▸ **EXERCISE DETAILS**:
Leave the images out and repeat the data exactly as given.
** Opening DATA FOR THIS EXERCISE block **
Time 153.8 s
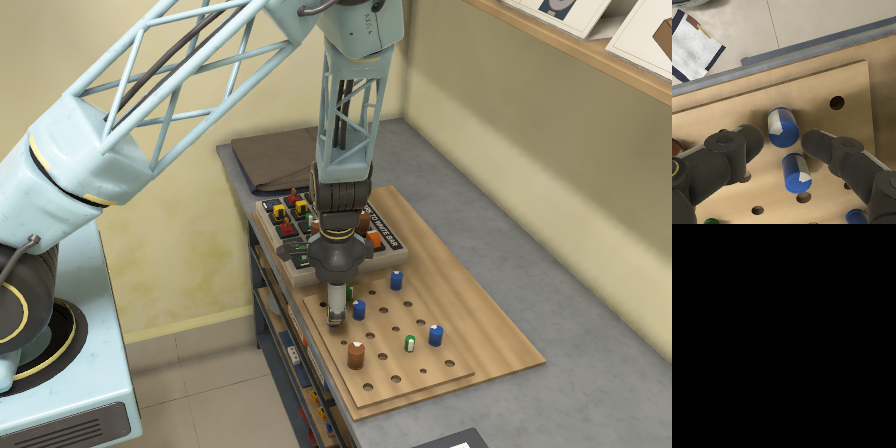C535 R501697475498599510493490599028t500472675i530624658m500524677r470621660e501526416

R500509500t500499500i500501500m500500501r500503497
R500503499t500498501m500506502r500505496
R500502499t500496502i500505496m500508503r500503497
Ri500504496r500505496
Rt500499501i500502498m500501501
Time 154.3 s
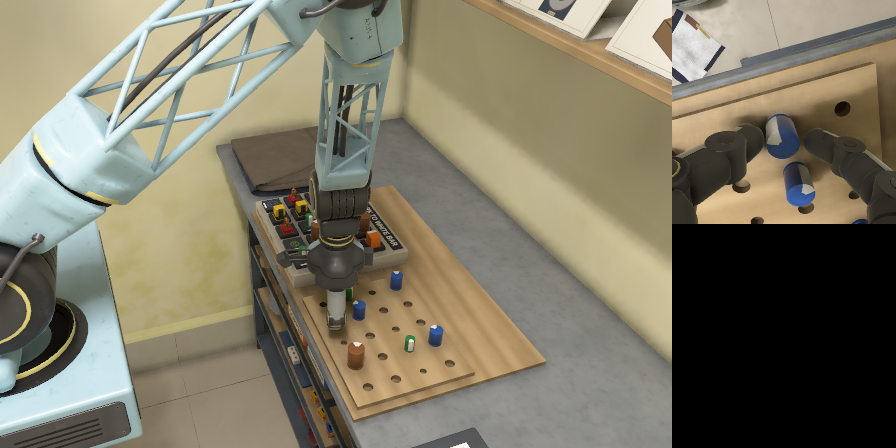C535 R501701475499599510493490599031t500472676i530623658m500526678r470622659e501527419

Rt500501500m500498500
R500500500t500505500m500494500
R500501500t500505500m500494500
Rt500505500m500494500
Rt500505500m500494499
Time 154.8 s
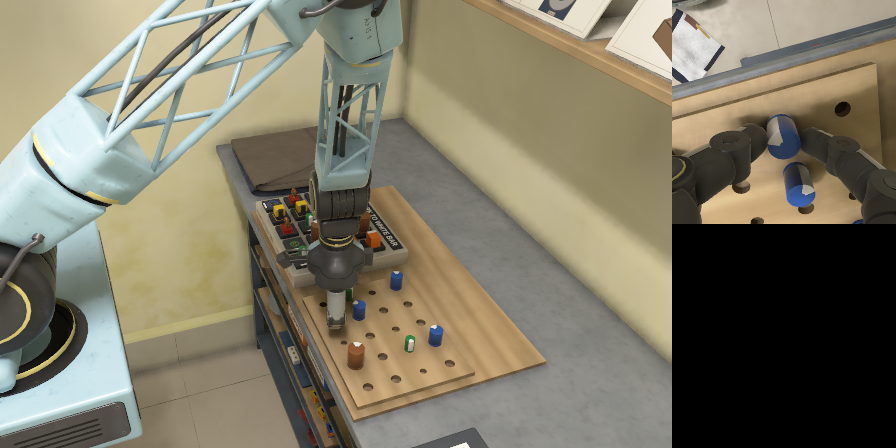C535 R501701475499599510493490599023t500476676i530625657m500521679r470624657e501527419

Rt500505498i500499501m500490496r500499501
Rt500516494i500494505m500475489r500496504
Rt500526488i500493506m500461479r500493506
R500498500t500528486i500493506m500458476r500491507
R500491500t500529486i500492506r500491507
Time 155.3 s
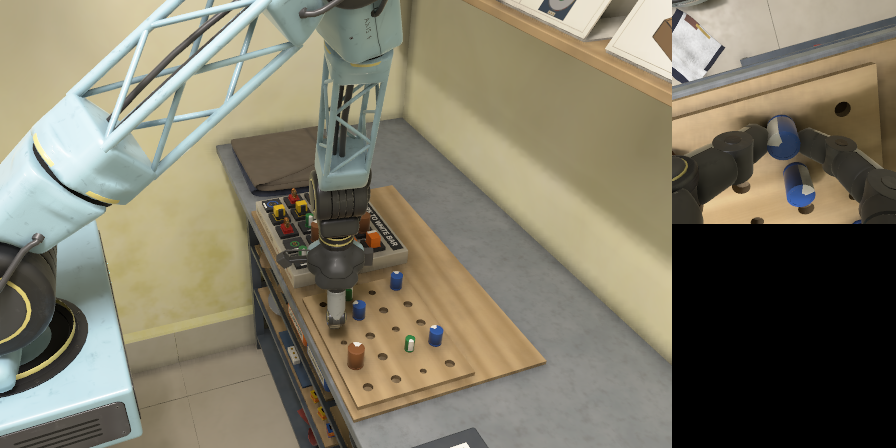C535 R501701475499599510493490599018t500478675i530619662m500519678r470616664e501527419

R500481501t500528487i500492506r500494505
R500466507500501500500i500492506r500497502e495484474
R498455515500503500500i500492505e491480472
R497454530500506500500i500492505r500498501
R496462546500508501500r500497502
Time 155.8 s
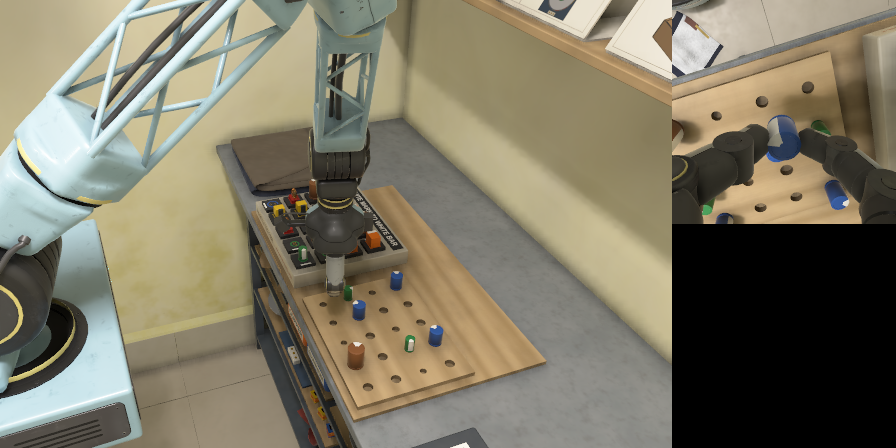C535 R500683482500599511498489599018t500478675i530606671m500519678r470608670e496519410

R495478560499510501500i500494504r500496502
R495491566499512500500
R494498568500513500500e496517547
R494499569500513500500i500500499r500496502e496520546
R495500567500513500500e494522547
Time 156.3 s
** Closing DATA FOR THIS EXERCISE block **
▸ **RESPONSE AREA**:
Time 153.8 s
C535 R501697475498599510493490599028t500472675i530624658m500524677r470621660e501526416

R500509500t500499500i500501500m500500501r500503497
R500503499t500498501m500506502r500505496
R500502499t500496502i500505496m500508503r500503497
Ri500504496r500505496
Rt500499501i500502498m500501501
Time 154.3 s
C535 R501701475499599510493490599031t500472676i530623658m500526678r470622659e501527419

Rt500501500m500498500
R500500500t500505500m500494500
R500501500t500505500m500494500
Rt500505500m500494500
Rt500505500m500494499
Time 154.8 s
C535 R501701475499599510493490599023t500476676i530625657m500521679r470624657e501527419

Rt500505498i500499501m500490496r500499501
Rt500516494i500494505m500475489r500496504
Rt500526488i500493506m500461479r500493506
R500498500t500528486i500493506m500458476r500491507
R500491500t500529486i500492506r500491507
Time 155.3 s
C535 R501701475499599510493490599018t500478675i530619662m500519678r470616664e501527419

R500481501t500528487i500492506r500494505
R500466507500501500500i500492506r500497502e495484474
R498455515500503500500i500492505e491480472
R497454530500506500500i500492505r500498501
R496462546500508501500r500497502
Time 155.8 s
C535 R500683482500599511498489599018t500478675i530606671m500519678r470608670e496519410

R495478560499510501500i500494504r500496502
R495491566499512500500
R494498568500513500500e496517547
R494499569500513500500i500500499r500496502e496520546
R495500567500513500500e494522547
Time 156.3 s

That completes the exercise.